种种的历史仇恨,她的双亲死于李家箭下、她的族人为唐军死在战场,这一刀,就算是抵偿,就让它划断两人之间的情义,就此……你阿史那·蔚儿,与我李驭再不相干!
他气息沉浊,痛着心忖着。
被拉走的蔚儿,依恋地看了李驭最后一眼,没有挣扎,就此被关进别馆,断绝与外界一切联系。
第七章
李驭躺在床上,身上敷着药,深夜迷迷糊糊地睡着。
“蔚儿!”梦中的他忽然喊了一声,身边的侍女忙起身,按着他的胸口。
“你在这里做什么?还不回房?”李驭见到在他床边的侍女,拧着眉说着。
“三公子,老爷吩咐……整晚待在您房里。”
“在我房里做什么?不用。

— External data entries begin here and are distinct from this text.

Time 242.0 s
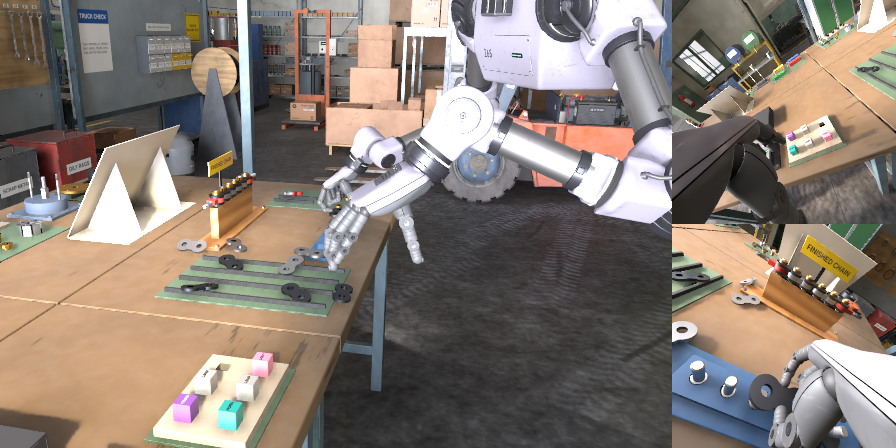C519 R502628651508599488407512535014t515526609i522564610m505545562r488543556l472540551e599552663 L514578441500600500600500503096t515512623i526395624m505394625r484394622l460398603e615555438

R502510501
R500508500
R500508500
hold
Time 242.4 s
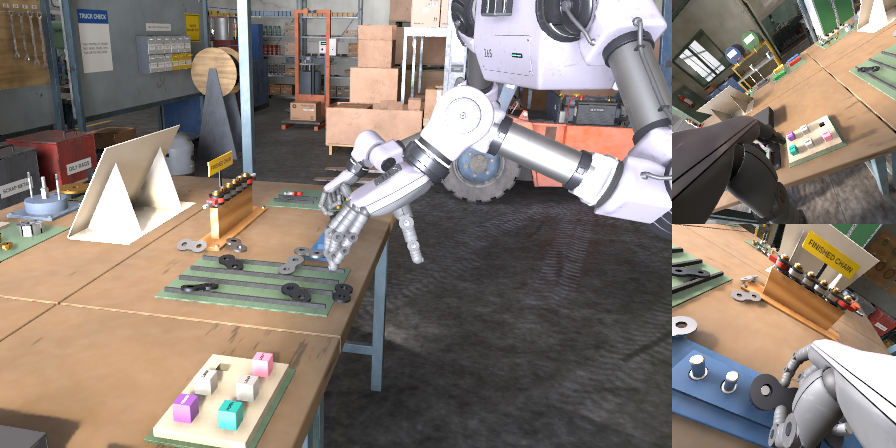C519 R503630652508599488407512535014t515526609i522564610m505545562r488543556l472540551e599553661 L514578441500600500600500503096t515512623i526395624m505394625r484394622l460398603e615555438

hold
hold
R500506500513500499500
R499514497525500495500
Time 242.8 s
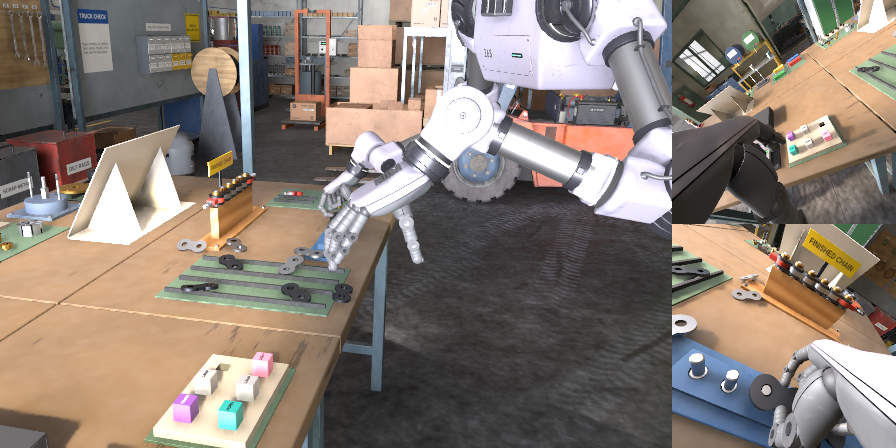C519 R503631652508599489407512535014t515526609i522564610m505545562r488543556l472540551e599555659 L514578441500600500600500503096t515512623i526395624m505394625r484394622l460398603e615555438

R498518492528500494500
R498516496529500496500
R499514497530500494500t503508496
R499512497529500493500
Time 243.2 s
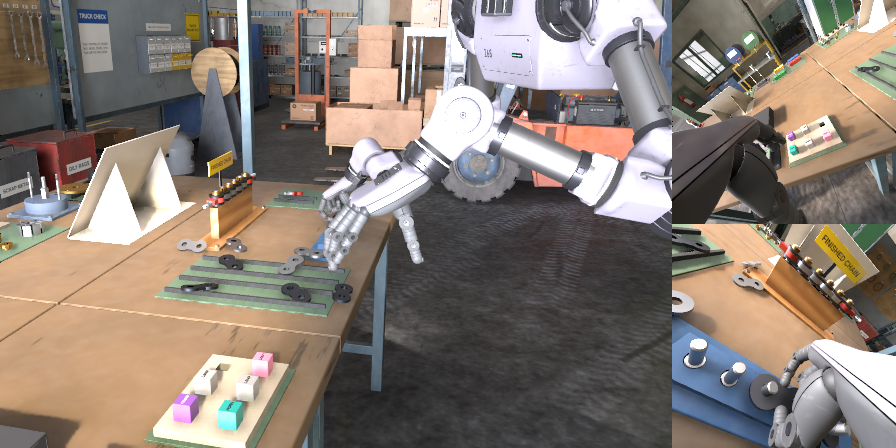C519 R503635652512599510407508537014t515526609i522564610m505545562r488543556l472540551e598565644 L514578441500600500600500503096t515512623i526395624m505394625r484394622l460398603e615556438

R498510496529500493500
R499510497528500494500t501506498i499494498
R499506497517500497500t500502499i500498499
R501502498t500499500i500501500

”
“老爷说,要照料您的伤,还有……还有……”
侍女没有说下去,不过见到只着单薄兜衣的她,李驭知道怎么回事。“你回去吧!”
“三公子……”
“我叫你回去!听不懂吗?”
“是、是。”见李驭动了怒,侍女忙披上衣服下床离房。
李驭倒回床上,捣着自己的胸口,这伤是渐渐恢复了,不过心里的伤呢?
他摸着摸着,摸到了怀中的一支发簪。
这枝簪他从不离身,是当日蔚儿在枕边,留给他的“定情物”,而如今发簪依旧,但枕边已空荡无人,自己究竟该如何自处?该如何忘记这个他不能爱也无法再爱的人?
被关在别馆的蔚儿,终日像失了魂的人儿,茶饭不思,日日消瘦。
她不知道自己活着的意义,走不出矛盾的死胡同,她担心弟弟安危,却又忧心李驭的伤势,她痛恨战争带给她的痛苦,却又日日焚香祷告,要是李驭上了战场,一定要杀敌致胜,她知道李驭再披战袍,只是迟早的事。
然而她没有料想到的,是李驭身边出现的另一个人。
自从蔚儿离开李驭身边后,李敬德便时常安排其他女子在他身边,要他忘记该忘的人,另娶别的女子。
李驭无心再谈感情事,时常往校场去,监督练兵。一个人的时候,便只能以练剑解闷,不过在伤口未愈之时,他往往只能轻轻比划,使不上劲,最后常无奈地收起剑回房独处,终日不语。
李敬德看得心疼极了,不过李驭的伤不能对外人提及,要是让人知道李府有人行刺,而且这样的内好竟未加处置还留在府里,必掀起轩然大波。
这日李驭从校场回来,脱下战盔,见到大厅内多了一个人。
“小师妹?!”
“驭哥哥!”
只见一位身穿束装的女子,对着李驭开心地喊着。
“你长这么大了?”
“是啊!看我们多久没见面了!”
女子用发髻将长发束成马尾,腰间配长剑,言谈俐落大方,喊着为李驭“驭哥哥”。
此时一位侍女走过来,端着一盘菜肴,李驭见到喊住了她。
“这是要送去别院的吗?”李府只让极少数的贴身婢女接近别院,对外的理由都是蔚儿染病要安静休养,任何人不得打扰。
侍女端着餐盘应道:“是的,三公子。”
李驭目光往盘上一扫,轻轻说道:“这会不会太少了点。”他说话时没有看着侍女或餐盘,而是将头别过,他不要自己担心蔚儿,这个已经不值得他爱的人。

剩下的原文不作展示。